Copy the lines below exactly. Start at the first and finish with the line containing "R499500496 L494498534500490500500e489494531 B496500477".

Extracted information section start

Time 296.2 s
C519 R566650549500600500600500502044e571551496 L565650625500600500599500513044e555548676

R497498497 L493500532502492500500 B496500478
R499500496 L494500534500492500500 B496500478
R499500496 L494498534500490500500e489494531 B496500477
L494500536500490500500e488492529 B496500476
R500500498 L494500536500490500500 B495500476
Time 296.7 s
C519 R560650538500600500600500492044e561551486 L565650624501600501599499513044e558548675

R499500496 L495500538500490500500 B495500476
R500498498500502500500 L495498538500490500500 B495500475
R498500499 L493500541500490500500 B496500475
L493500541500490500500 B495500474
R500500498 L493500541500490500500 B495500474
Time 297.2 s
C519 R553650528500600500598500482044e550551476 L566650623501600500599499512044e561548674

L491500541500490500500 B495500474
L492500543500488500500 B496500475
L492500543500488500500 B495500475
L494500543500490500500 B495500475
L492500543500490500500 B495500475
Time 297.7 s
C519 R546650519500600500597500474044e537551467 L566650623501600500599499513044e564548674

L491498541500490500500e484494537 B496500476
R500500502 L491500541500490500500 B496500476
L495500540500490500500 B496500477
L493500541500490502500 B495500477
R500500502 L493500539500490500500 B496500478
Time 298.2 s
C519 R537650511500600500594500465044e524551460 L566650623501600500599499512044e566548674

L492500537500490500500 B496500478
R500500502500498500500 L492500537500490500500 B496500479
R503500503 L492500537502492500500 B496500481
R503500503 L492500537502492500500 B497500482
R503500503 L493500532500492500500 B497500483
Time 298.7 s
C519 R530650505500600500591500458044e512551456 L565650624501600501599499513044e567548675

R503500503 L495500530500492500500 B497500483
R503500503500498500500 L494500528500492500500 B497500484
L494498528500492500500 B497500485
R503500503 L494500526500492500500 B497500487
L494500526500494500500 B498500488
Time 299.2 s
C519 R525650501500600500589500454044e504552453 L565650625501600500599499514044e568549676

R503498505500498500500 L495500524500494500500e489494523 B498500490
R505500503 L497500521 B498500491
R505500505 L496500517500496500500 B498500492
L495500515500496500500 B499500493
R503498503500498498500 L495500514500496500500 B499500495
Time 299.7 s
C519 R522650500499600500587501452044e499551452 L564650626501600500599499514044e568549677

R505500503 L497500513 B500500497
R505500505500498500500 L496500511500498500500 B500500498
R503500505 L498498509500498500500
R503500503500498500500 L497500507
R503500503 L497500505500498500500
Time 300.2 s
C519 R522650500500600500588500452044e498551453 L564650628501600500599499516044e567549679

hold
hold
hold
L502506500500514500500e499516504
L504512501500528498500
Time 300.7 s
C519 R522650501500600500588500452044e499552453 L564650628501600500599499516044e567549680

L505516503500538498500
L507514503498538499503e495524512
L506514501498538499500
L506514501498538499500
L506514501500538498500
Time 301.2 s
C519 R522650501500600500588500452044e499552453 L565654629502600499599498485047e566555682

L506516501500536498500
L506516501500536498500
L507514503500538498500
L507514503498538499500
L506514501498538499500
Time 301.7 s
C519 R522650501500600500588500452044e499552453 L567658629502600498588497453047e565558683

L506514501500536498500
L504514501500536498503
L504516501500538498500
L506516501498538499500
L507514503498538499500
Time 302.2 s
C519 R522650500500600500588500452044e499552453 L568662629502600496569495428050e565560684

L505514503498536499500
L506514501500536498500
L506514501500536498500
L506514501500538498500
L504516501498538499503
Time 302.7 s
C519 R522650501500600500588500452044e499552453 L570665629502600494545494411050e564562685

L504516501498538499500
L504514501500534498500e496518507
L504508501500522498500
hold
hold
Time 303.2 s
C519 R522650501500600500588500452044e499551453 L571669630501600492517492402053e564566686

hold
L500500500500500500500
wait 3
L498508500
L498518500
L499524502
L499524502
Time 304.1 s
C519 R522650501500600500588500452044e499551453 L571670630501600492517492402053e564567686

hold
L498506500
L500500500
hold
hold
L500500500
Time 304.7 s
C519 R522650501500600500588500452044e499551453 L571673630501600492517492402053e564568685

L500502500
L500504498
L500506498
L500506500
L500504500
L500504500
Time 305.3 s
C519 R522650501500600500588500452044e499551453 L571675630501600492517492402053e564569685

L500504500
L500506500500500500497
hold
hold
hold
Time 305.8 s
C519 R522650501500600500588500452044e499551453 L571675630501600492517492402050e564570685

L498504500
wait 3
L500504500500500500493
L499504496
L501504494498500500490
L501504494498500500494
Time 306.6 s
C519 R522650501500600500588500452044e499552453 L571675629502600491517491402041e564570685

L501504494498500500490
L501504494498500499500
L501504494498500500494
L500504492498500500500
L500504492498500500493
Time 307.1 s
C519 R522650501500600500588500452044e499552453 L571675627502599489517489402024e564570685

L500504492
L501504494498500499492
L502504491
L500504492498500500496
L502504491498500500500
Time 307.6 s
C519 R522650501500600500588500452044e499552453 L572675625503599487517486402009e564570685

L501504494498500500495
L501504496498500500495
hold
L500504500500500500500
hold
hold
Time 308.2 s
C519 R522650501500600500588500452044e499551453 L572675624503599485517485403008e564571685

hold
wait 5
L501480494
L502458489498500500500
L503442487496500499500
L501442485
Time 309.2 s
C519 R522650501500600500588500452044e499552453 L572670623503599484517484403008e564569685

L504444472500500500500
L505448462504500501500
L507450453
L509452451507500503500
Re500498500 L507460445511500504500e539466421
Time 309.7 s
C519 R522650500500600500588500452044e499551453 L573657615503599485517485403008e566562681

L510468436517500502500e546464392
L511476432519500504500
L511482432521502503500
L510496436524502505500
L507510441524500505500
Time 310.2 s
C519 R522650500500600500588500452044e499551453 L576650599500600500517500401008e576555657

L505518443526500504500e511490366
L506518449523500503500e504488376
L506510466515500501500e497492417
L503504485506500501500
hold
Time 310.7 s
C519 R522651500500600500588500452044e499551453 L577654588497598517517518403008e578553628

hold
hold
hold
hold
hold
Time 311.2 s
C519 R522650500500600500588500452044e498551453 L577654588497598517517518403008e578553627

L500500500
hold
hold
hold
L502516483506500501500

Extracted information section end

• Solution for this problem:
Time 296.2 s
C519 R566650549500600500600500502044e571551496 L565650625500600500599500513044e555548676

R497498497 L493500532502492500500 B496500478
R499500496 L494500534500492500500 B496500478
R499500496 L494498534500490500500e489494531 B496500477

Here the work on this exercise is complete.